With so many ways to connect with the world, solitude has often taken a back seat to other priorities. In a world where it feels like we have spent more time by ourselves this last year than ever before, why would we talk about solitude now? When you hear the word solitude, what comes to mind? According to Kethledge and Irwin (2017), "solitude involves the freedom from inputs from other minds; in other words, being alone with your thoughts." Although we have spent less time with groups and in the presence of other people, it is quite possible we have spent more time trying to ease our lack of connection as we have raced from news story to news story or social media post to social media post to fill the void. Solitude doesn't have to be a bad thing. It can actually be helpful for us to take a break and tune into ourselves. Humans are not designed to be consistently stimulated with input from technology. And not prioritizing solitude can rob you of your relationship with yourself and the development of your perspective on life.
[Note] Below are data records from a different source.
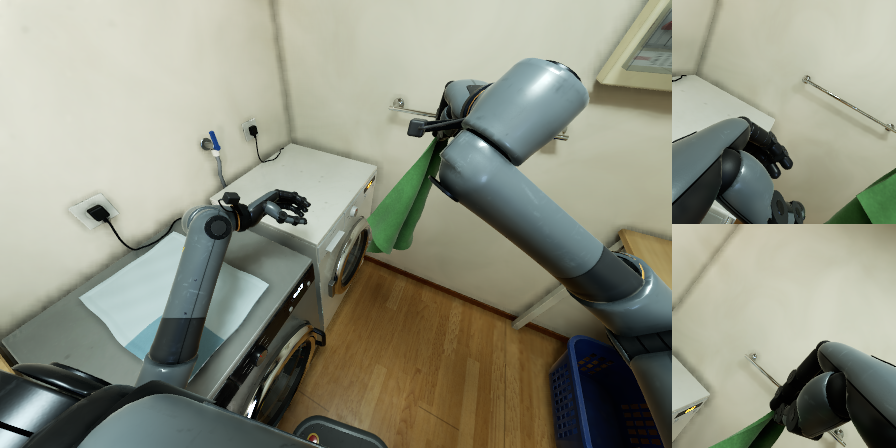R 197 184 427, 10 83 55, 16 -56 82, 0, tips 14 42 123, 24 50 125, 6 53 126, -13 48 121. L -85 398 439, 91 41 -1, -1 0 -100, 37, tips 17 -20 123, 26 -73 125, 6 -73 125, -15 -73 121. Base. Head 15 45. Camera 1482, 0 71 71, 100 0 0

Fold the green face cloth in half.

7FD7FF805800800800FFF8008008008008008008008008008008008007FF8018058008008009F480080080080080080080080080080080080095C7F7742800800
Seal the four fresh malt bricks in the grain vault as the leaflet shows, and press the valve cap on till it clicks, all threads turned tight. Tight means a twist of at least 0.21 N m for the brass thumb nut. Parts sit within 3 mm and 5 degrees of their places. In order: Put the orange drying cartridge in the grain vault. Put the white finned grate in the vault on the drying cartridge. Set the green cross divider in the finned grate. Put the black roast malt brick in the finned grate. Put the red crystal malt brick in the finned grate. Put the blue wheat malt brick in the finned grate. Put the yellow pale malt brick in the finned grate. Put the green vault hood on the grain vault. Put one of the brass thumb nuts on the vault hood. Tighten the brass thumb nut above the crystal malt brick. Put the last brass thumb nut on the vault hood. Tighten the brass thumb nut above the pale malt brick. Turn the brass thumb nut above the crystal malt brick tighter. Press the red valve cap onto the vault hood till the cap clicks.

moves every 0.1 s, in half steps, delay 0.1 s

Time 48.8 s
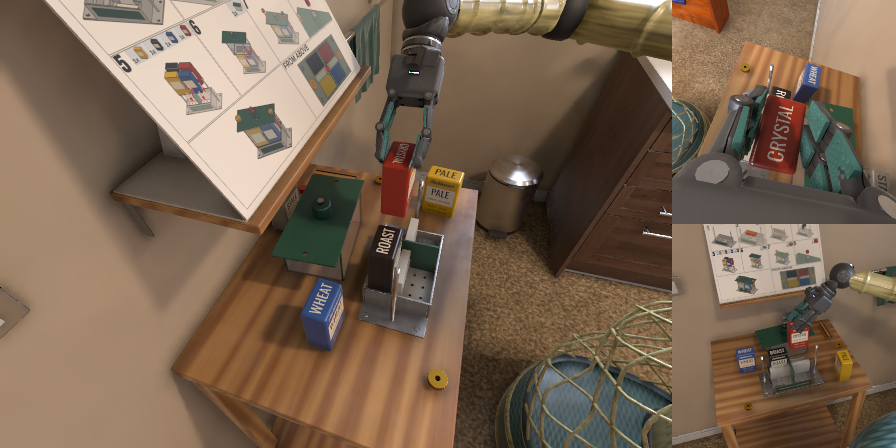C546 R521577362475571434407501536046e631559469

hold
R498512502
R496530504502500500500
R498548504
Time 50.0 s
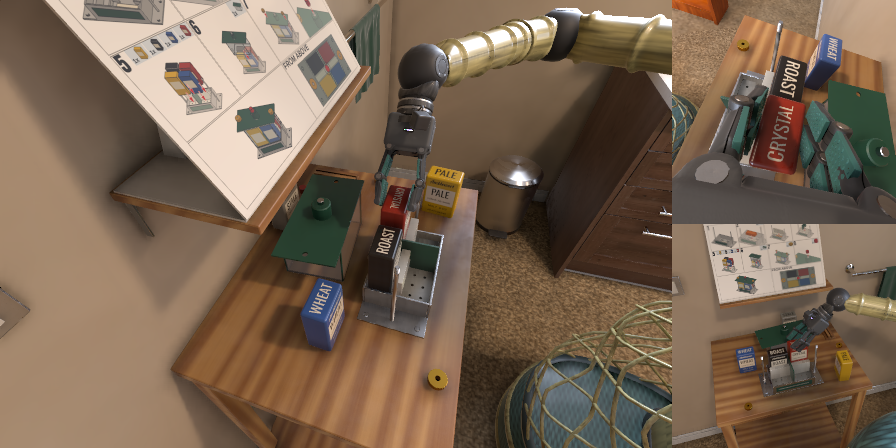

"Solitude involves the freedom from inputs from other minds; in other words, being alone with your thoughts." - Kethledge and Irwin (2017)
Solitude, spending time alone with yourself, can position you to reflect on your thoughts and feelings to develop understanding and insight into who you are. And developing a sense of who you are can help you build your relationship with yourself and grow your understanding of how you relate to others and help you recognize what you bring to a relationship. Finding time to practice solitude can seem like a daunting task, and many young adults and leaders may be unsure where to start. One way to practice solitude could be scheduling time for yourself into your calendar. Another way could be waking up or going to sleep 30 minutes earlier or later to create space for solitude. Spending time tuning into your inner thoughts and feelings is also something you could incorporate as you are waiting for something to finish cooking in the oven, as you are waiting for your technology to log into work, or as you are getting ready in the morning.
Every time we practice solitude, we are actively kindling our relationship with ourselves and cultivating our perspective and ability to relate to the world and others. As the year 2021 is rolling in, what kind of relationship do you want with technology and yourself? And what boundaries need to be put in place to prioritize this goal? The changes you make with your time spent in solitude don't have to be big, and the small changes you make can make a big difference.